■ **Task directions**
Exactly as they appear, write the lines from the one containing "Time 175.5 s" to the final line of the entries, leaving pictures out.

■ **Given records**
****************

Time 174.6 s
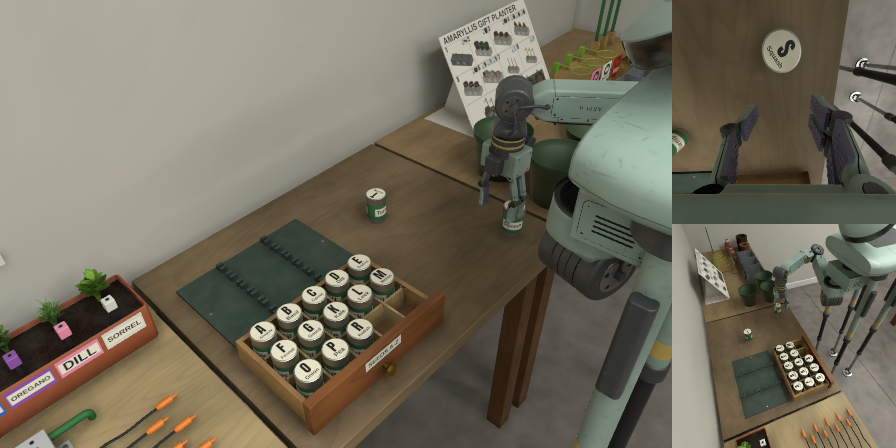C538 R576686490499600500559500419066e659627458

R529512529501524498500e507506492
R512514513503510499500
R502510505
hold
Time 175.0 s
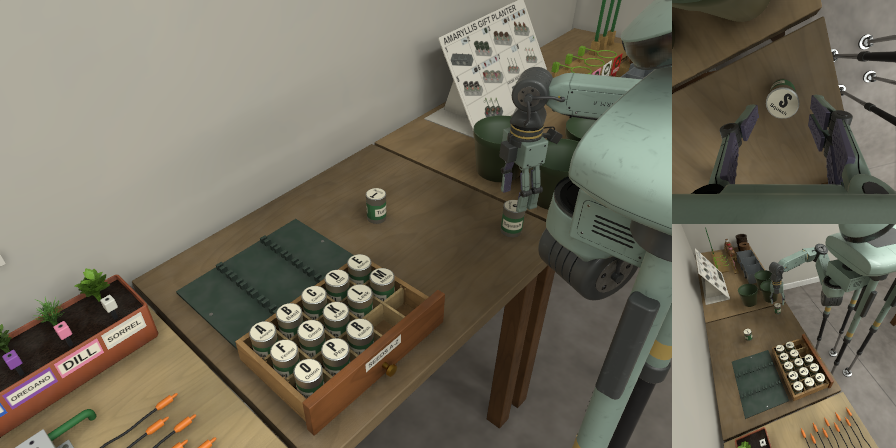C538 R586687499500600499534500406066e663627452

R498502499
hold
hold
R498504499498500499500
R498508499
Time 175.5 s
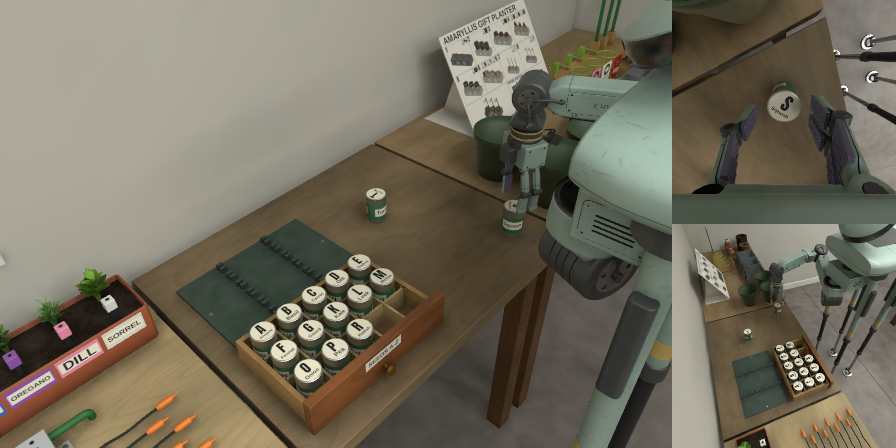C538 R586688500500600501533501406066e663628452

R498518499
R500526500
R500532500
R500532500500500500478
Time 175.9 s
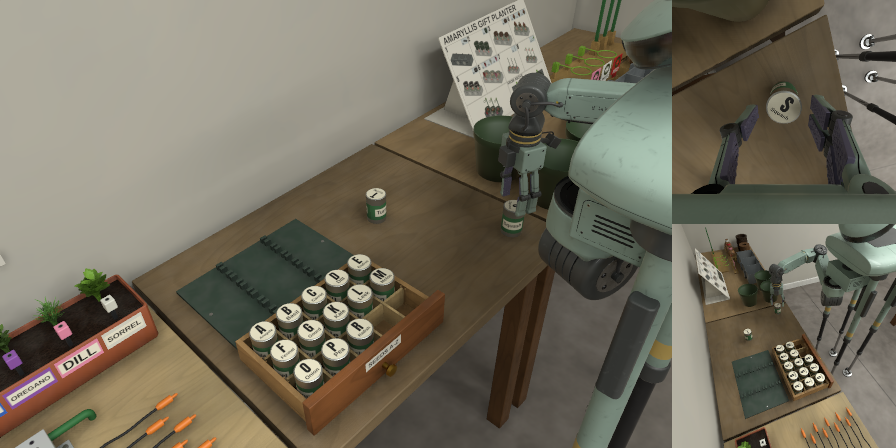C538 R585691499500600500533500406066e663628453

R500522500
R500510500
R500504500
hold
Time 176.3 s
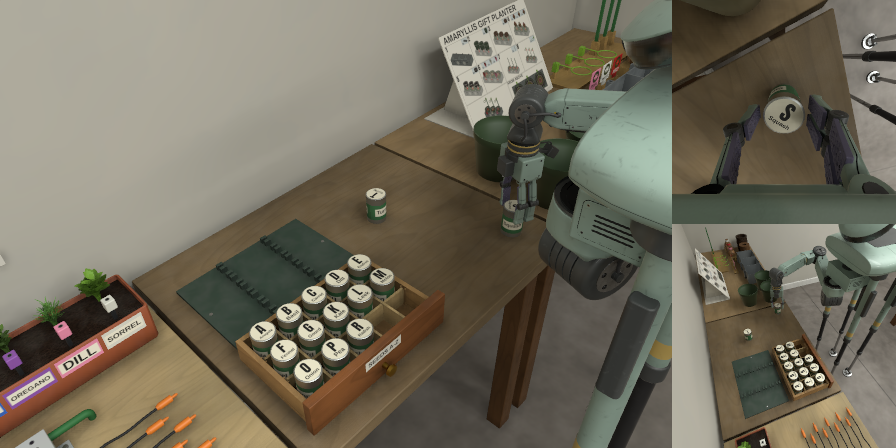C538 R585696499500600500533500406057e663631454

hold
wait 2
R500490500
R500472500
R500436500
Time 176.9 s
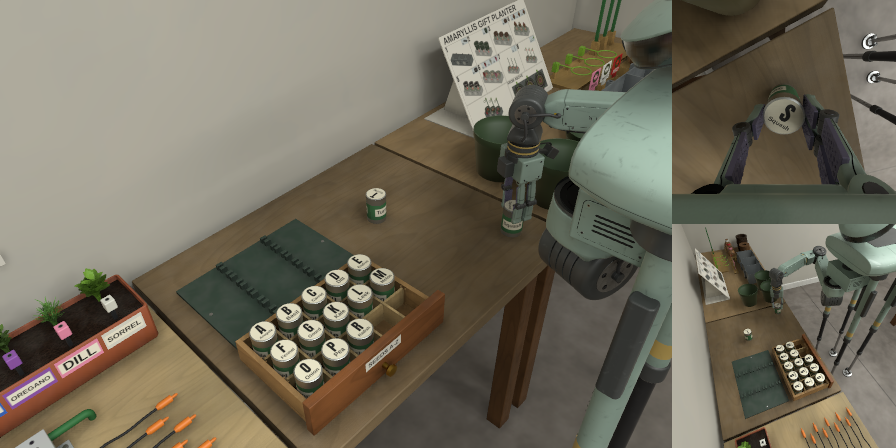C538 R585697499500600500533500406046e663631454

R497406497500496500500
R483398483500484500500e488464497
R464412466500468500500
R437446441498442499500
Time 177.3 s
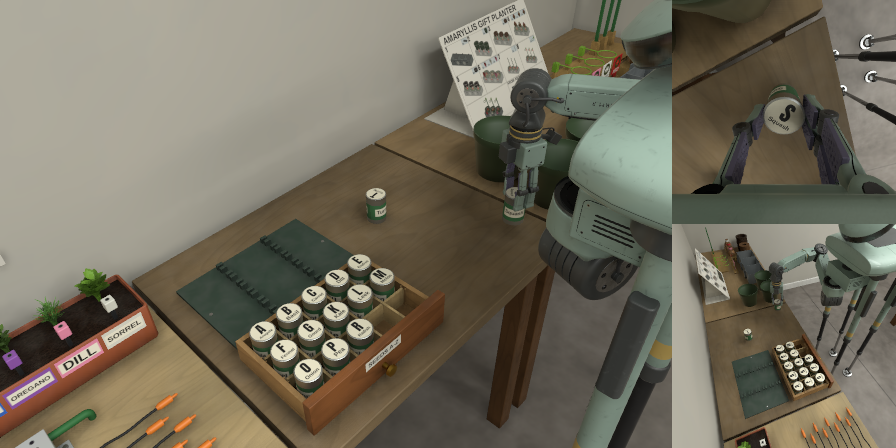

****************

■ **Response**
Time 175.5 s
C538 R586688500500600501533501406066e663628452

R498518499
R500526500
R500532500
R500532500500500500478
Time 175.9 s
C538 R585691499500600500533500406066e663628453

R500522500
R500510500
R500504500
hold
Time 176.3 s
C538 R585696499500600500533500406057e663631454

hold
wait 2
R500490500
R500472500
R500436500
Time 176.9 s
C538 R585697499500600500533500406046e663631454

R497406497500496500500
R483398483500484500500e488464497
R464412466500468500500
R437446441498442499500
Time 177.3 s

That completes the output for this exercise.